Earl FERRERSasked Her Majesty's Government:
What was the outcome of the recent meeting of the European Space Conference.
§ Lord BESWICKThe European Space Conference (ESC) is the forum within which European Ministers responsible for space affairs have met from time to time. At the meeting of the Conference held in Brussels on 15th190WA April 1975, at which I represented Her Majesty's Government, the principal event was the decision to set up the European Space Agency (ESA), which is to take over the activities of the European Space Research Organisation (ESRO) and selected residual activities of the European Launcher Development Organisation (ELDO). The ESC itself becomes redundant as a result of the creation of the ESA, because the Agency's Council—on which each Member State is to be represented—is to meet when necessary at Ministerial level. The programmes which the Agency is taking over from ESRO are for the development of several scientific satellites, experimental satellites for regional communications, air traffic control, meteorology and maritime communications purposes, a satellite launch vehicle, and a manned laboratory to be carried in the US space shuttle.
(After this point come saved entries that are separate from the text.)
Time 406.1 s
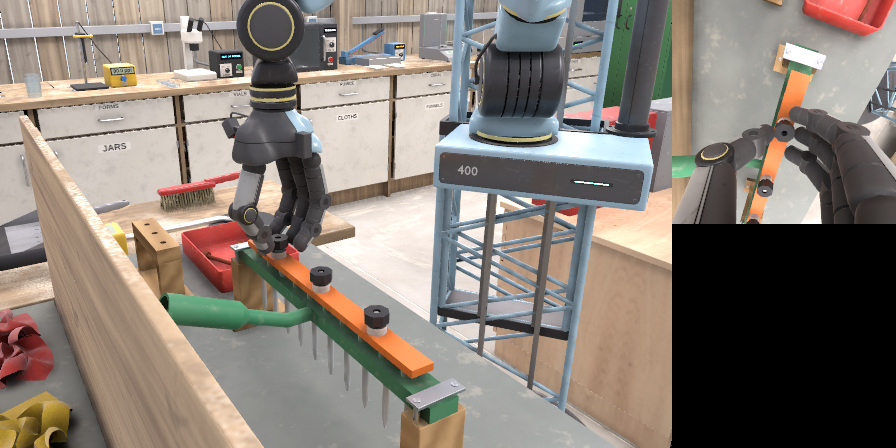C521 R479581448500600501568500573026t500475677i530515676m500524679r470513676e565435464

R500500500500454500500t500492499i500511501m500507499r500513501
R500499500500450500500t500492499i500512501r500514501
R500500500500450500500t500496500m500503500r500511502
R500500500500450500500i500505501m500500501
Further decisions of the Conference were: approval of the text of the Agency's Convention (which sets out the rights and obligations of Member States and the policy guidelines within which the Agency is to operate); approval of the text of the Final Act of the Conference of Plenipotentiaries (to take place at about the end of May, when the Convention and Final Act are available for signature in all the necessary languages): authorisation of the appointment of the Agency's Directorate including the Director General (who is to be Mr. Roy Gibson, a Briton and acting Director General of ESRO); and agreement that the Agency should contribute to the basic costs of the Kourou (French Guiana) launching site for the period 1976–1980.
The Agency is to come into de facto existence on the day following the Conference of Plenipotentiaries, and the initial Member States are to be Belgium, Denmark, France, West Germany, Italy, the Netherlands, Spain, Sweden, Switzerland and the United Kingdom. Norway and Austria will each participate in one of the programmes of the Agency without being full members. Other States will be free to apply to become Member States or participating States.
House adjourned at fourteen minutes past seven o'clock.